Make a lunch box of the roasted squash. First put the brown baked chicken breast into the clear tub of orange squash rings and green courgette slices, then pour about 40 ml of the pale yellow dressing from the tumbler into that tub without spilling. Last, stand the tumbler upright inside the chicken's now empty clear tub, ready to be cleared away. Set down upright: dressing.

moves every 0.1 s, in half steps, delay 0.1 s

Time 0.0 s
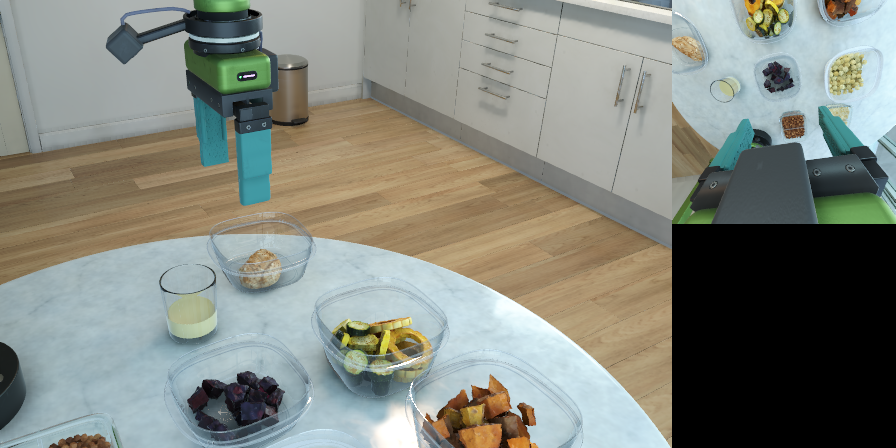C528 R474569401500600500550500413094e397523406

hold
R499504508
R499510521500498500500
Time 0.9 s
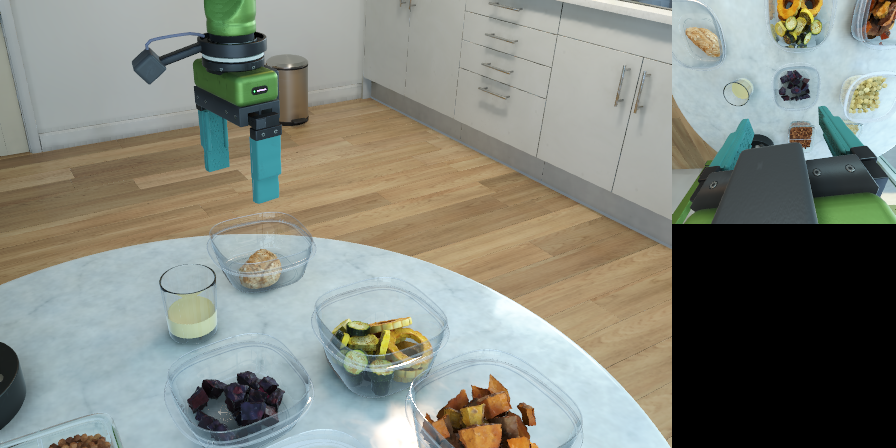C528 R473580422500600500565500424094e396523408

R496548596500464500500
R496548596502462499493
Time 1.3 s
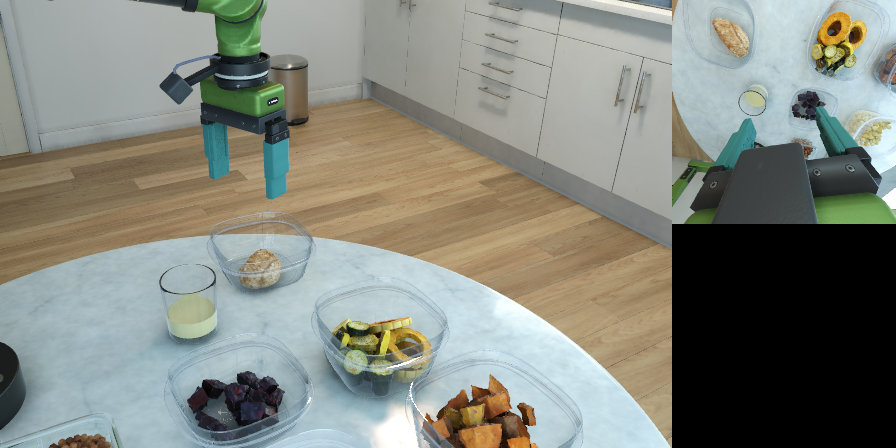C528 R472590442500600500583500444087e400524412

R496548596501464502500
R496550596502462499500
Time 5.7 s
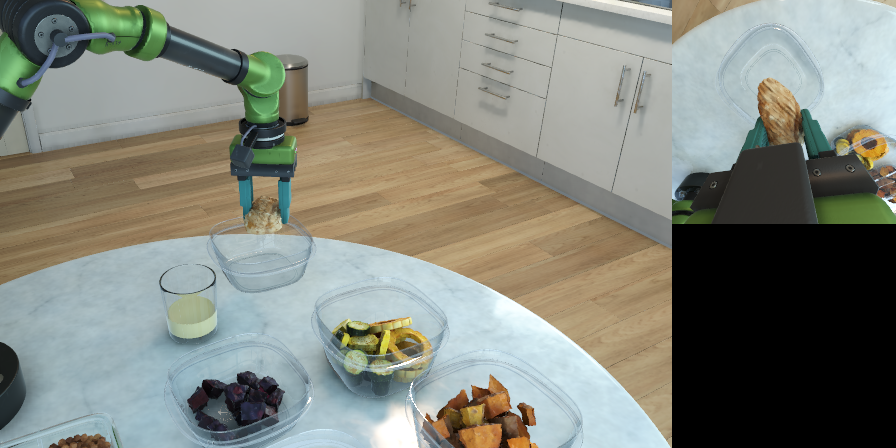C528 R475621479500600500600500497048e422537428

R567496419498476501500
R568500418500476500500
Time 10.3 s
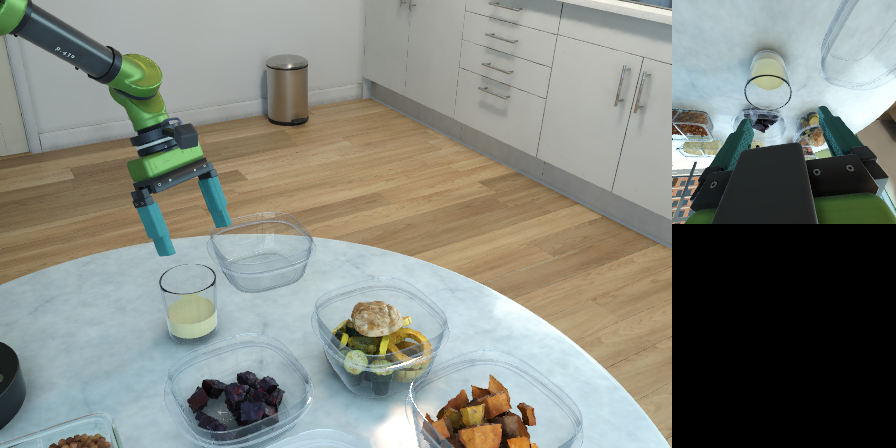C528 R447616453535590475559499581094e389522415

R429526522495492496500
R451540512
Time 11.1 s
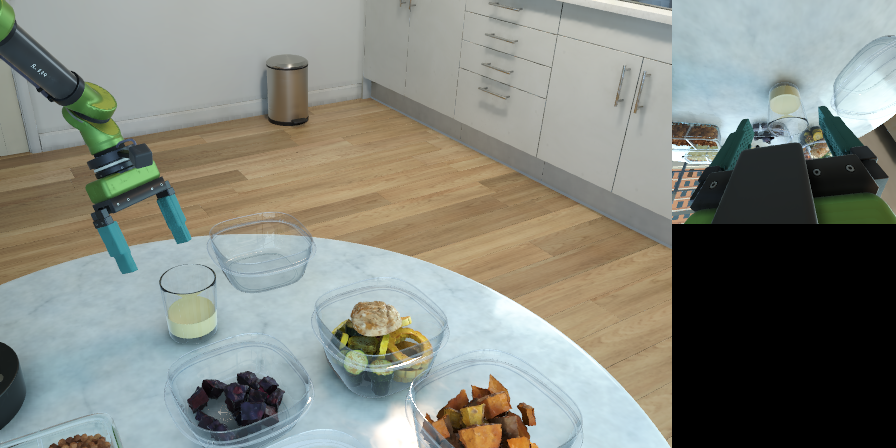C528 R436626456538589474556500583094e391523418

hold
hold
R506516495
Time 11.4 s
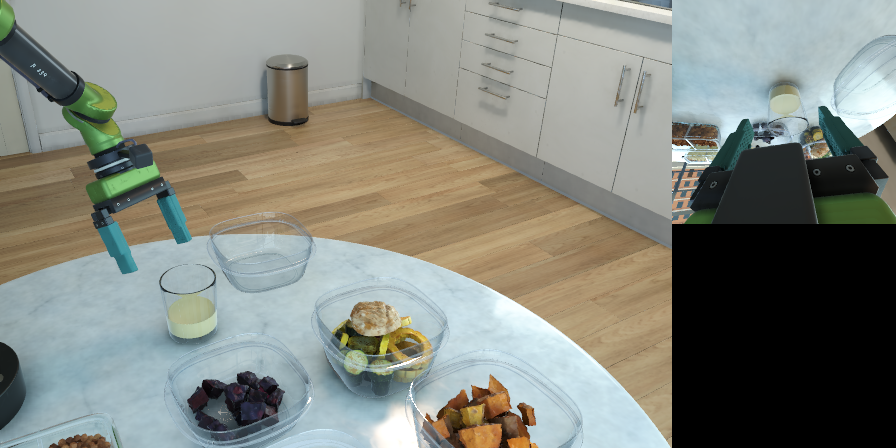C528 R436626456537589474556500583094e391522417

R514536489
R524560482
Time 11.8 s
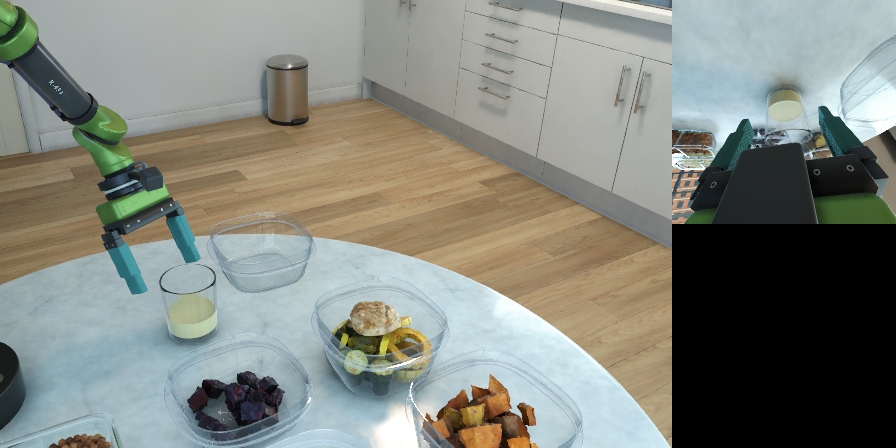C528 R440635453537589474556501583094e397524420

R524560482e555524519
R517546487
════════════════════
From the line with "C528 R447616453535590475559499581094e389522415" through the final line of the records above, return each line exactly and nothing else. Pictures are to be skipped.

C528 R447616453535590475559499581094e389522415

R429526522495492496500
R451540512
Time 11.1 s
C528 R436626456538589474556500583094e391523418

hold
hold
R506516495
Time 11.4 s
C528 R436626456537589474556500583094e391522417

R514536489
R524560482
Time 11.8 s
C528 R440635453537589474556501583094e397524420

R524560482e555524519
R517546487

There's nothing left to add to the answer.